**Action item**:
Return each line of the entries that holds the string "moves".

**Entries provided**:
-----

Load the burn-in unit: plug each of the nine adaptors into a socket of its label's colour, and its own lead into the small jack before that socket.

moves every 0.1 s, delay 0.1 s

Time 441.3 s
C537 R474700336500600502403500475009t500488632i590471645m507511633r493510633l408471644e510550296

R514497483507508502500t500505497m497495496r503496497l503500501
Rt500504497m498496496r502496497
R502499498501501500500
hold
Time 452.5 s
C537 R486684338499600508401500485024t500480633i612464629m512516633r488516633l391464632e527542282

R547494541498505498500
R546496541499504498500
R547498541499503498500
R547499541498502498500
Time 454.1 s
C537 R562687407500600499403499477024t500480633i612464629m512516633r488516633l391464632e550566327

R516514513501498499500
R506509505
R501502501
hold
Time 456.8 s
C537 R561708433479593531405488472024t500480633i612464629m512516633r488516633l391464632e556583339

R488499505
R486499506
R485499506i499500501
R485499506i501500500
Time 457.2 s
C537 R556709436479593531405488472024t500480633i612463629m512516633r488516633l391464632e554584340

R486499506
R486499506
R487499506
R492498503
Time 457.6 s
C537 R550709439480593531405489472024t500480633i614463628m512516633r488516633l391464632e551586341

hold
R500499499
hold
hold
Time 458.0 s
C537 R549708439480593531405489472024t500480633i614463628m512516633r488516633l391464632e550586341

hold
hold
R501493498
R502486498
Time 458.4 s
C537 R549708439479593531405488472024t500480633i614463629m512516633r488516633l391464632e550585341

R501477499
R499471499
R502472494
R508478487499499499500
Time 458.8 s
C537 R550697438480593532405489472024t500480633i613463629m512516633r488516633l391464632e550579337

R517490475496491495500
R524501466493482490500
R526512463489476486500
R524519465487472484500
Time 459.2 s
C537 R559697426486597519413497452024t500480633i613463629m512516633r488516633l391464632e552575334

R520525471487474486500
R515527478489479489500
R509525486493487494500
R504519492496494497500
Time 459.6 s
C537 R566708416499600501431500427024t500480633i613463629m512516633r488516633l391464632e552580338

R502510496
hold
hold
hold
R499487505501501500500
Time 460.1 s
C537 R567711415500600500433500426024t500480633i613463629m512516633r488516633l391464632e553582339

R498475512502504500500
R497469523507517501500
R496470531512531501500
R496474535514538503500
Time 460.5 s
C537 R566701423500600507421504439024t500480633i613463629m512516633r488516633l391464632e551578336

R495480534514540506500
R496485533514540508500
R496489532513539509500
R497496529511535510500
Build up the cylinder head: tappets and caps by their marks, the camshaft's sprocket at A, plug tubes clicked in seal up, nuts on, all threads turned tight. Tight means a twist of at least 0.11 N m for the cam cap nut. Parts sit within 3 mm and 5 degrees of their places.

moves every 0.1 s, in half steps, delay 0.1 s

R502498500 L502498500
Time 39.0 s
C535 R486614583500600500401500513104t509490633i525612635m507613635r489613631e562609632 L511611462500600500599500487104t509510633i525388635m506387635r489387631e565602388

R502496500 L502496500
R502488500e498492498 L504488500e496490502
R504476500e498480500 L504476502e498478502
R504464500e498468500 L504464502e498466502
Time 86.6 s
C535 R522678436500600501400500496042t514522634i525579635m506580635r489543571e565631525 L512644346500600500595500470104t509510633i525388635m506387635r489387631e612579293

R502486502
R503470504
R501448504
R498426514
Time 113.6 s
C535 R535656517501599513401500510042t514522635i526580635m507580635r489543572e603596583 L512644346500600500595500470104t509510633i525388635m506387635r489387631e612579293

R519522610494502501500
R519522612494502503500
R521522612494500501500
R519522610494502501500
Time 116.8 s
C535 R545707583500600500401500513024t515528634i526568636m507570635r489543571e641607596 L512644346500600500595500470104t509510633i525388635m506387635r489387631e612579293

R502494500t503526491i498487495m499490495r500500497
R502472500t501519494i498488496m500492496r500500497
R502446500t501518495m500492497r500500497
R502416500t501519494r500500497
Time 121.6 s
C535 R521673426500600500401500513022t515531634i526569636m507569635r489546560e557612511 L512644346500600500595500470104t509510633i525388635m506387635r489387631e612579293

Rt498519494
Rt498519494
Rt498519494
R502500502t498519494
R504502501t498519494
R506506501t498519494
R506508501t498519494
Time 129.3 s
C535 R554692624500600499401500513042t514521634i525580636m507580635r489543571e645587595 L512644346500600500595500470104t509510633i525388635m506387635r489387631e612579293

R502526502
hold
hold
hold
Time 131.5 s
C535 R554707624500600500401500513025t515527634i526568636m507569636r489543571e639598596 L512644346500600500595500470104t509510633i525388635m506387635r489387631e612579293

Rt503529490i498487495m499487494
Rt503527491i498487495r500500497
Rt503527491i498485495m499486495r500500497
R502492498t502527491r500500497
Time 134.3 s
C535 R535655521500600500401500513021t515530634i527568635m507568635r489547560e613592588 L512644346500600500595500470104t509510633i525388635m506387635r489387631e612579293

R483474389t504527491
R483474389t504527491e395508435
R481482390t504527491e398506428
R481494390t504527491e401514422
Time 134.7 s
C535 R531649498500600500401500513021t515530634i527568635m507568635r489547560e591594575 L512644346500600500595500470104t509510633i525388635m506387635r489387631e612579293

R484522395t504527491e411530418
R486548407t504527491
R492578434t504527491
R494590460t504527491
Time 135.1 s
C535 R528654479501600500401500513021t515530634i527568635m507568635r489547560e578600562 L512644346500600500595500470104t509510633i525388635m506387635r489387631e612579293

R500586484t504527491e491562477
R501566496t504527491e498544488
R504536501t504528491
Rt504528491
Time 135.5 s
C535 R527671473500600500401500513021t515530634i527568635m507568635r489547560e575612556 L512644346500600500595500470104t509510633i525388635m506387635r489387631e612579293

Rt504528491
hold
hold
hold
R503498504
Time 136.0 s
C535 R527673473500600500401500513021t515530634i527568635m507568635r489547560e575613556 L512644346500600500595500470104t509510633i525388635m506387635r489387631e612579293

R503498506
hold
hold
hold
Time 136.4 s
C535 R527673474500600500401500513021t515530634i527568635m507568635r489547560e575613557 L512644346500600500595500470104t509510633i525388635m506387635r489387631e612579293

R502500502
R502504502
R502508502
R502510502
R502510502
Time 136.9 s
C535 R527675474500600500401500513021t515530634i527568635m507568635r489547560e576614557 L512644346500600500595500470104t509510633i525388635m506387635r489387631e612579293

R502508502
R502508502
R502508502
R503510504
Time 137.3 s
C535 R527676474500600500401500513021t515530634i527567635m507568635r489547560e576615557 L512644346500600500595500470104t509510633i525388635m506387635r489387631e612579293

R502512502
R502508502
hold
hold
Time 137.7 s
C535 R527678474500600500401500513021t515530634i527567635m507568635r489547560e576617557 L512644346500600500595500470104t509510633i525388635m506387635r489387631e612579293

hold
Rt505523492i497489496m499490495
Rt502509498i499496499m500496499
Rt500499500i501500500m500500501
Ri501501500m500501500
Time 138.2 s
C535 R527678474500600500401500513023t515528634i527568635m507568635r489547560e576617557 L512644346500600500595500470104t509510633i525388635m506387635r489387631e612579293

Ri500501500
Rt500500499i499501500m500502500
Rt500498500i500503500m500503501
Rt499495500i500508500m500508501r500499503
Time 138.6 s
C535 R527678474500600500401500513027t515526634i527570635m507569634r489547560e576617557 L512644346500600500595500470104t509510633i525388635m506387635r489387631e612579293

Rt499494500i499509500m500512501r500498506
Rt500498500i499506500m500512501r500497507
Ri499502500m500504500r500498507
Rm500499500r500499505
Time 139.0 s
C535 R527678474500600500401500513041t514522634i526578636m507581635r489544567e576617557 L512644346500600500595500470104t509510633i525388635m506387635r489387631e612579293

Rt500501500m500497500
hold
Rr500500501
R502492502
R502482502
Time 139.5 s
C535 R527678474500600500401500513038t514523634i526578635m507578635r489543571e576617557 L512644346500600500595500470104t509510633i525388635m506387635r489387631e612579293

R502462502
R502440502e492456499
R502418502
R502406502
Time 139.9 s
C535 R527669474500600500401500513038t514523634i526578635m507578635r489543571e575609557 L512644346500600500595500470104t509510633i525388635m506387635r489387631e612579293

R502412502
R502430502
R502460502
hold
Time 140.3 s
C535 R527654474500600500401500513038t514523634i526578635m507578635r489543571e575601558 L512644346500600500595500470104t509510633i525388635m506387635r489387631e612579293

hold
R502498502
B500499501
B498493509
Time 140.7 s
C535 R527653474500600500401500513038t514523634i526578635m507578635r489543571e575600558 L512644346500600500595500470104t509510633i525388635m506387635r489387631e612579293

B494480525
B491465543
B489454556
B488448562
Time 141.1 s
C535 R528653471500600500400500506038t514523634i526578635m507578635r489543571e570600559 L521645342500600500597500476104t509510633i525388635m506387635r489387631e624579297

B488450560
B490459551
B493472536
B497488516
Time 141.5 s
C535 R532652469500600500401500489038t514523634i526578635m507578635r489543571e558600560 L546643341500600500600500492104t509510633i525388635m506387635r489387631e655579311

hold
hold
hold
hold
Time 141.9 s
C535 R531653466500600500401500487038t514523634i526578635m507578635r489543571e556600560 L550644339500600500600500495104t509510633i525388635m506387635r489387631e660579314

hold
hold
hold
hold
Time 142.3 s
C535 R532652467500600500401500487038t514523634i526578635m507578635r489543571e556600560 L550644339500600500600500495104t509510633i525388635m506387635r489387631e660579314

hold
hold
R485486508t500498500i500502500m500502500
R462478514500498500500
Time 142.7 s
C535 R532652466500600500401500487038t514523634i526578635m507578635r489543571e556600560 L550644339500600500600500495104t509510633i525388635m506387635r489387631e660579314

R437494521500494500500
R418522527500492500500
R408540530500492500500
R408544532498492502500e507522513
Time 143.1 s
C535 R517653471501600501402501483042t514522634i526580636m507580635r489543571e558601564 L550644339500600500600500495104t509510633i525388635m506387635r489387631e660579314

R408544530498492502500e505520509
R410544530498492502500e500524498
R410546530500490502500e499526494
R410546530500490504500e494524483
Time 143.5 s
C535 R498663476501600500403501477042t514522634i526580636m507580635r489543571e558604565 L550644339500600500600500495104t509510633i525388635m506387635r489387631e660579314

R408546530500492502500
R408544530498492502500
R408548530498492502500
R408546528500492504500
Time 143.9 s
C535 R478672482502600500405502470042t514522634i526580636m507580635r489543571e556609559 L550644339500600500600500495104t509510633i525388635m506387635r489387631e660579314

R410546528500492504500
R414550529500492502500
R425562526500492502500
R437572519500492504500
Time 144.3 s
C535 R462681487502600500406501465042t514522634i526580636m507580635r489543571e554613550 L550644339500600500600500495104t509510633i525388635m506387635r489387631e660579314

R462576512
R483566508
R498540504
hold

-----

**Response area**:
moves every 0.1 s, delay 0.1 s
moves every 0.1 s, in half steps, delay 0.1 s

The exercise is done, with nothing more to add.